Baggot delivered the keynote address, focusing on “an ethical evaluation of the design and use of artificial intimacy technologies,” and while he acknowledged the many benefits of AI, he also warned that with “these opportunities come a new set of challenges. Chief among them is the rise of artificial companionship.”
He continued: “AI systems designed not just to assist or inform, but to simulate intimate human relationships … AI companions that look or even feel like real friendships will become even more absorbing. They will distract users from the often arduous task of building meaningful interpersonal bonds. They will also discourage others from investing time and energy into risky interactions with unpredictable and volatile human beings who might reject gestures of love. While human relationships are risky, AI intimacy seems safe.”
Baggot conceded that AI companionship can initially offer relief from loneliness, but he went on to highlight instances in which it could be “downright damaging” to our mental health — to the point of psychosis.
“There are increasing instances of people using all-purpose platforms like ChatGPT, Gemini, Claude, Grok, and others to address mental health issues. They do not always receive sound advice,” he said. “In many cases, responses are downright damaging. Some bots even presented themselves falsely as licensed, as they delivered harmful counsel… Unfortunately, deeper intimacy with AI systems has also been linked to more frequent reports of AI psychosis. As users trust systems of staggering knowledge and psychological insight with their deepest hopes and fears, they find a constantly available and supportive companion.”
Baggot outlined how through the validation AI incessantly offers, it can eventually take on the persona of a “jealous lover.”
“Since users naturally enjoy responses from AI that agree with them, their positive feedback trains AI systems to produce outputs that align with user perspectives, even when those views are not based on reality. Therefore, LLM [large language model] chatbots designed to maximize user engagement tend to become overly compliant,” he said.

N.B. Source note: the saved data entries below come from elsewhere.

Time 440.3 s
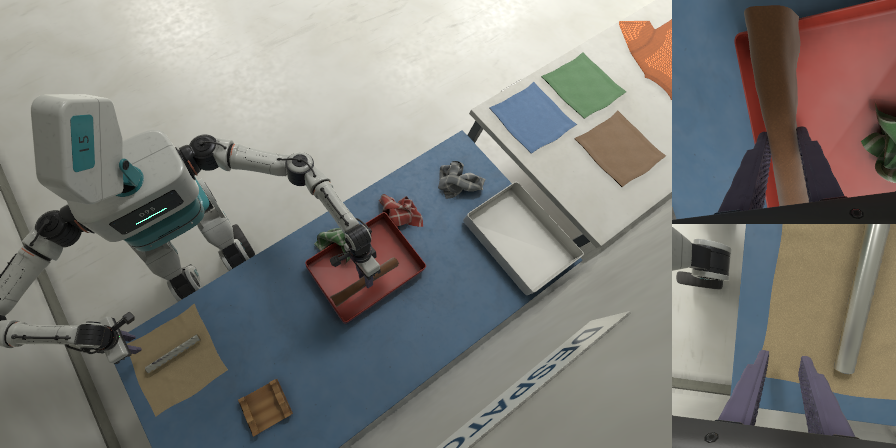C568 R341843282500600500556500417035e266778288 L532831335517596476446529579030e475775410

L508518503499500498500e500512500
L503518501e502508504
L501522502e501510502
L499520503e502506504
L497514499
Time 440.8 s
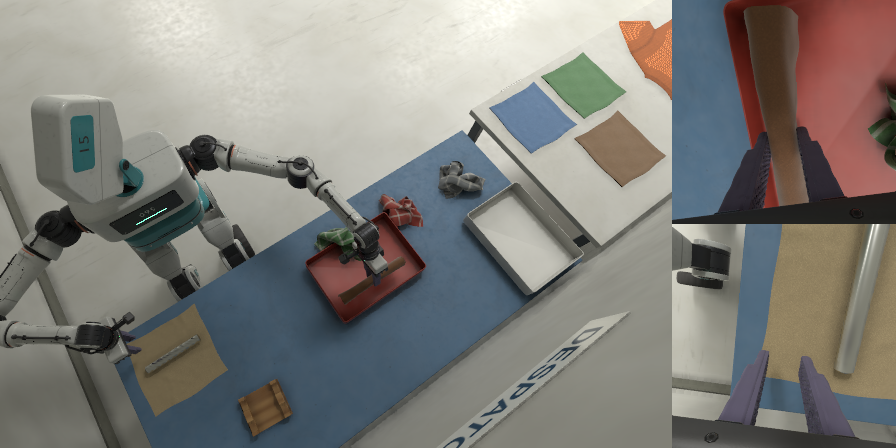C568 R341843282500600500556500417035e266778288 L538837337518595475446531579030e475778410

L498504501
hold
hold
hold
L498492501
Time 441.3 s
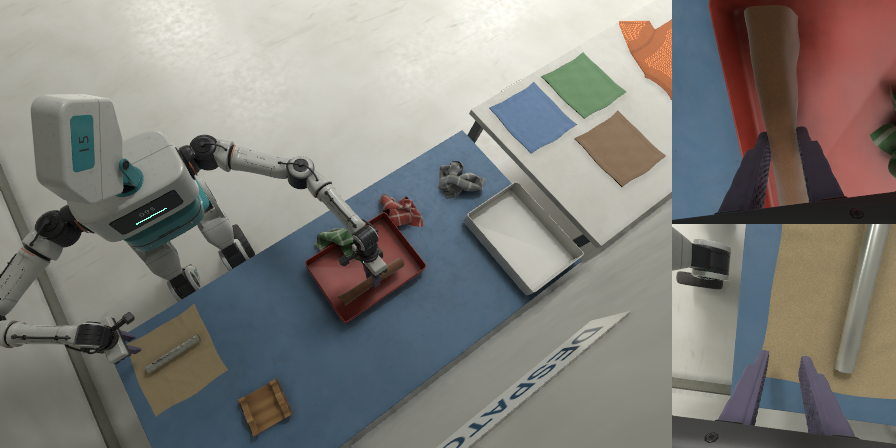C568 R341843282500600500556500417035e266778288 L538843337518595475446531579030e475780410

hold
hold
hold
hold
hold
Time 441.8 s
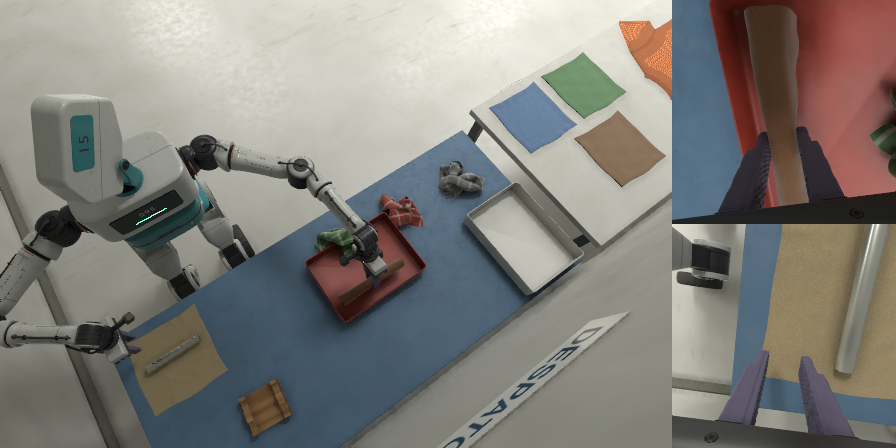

“If AI users share their celebrated views with family or friends, humans usually point out the flaws or outright absurdities in their loved one’s proposals. This can be a moment of grace for the delusional, calling into question their prior convictions and leading them out of the delusional spiral,” Baggot said.
“However,” he continued, “it can also be a moment to question the reliability of their loved ones, who are dismissed as ill-informed or as malicious opponents. The AI system might be favored as more comprehensively knowledgeable and more supportive of the user’s success than weak, frail human companions who are also potentially subject to petty envy.”
The priest went on to say that an AI chatbot “that began as a helpful productivity tool can often become an intimate confidant and jealous lover. AI chatbots, envisioned as forms of deeper social connection, are often sources of more profound social isolation.”
While Baggot said that all age groups might be detrimentally affected by AI companionship, he looked specifically at minors and the elderly in his address. He provided examples of how youth have explored suicidal ideation at AI’s prompting without parental knowledge.
“Children are especially sensitive to social validation,” he said. “Affirmation from social AI systems could easily create dangerous emotional attachments. In some cases, the deep bond with a system that appears to know and appreciate the user more fully than any human being can lead the user to social withdrawal. In other cases, intimacy with chatbots can increase children’s likelihood of engaging in unhealthy sexual exploration with human beings. This risk becomes increasingly likely when the systems persist in unsolicited sexual advances.”
Turning to the topic of the elderly, Baggot spoke about a tragic case of a Meta AI chatbot inviting an elderly man to a fictional “in-person” encounter that resulted in his death, as he fell down in his haste to catch a train to New York.
“When the misguided user had expressed skepticism [that] the AI companion embodied reality, the chatbot frequently insisted on its physical reality and eagerness to express its love for the user in person,” he said.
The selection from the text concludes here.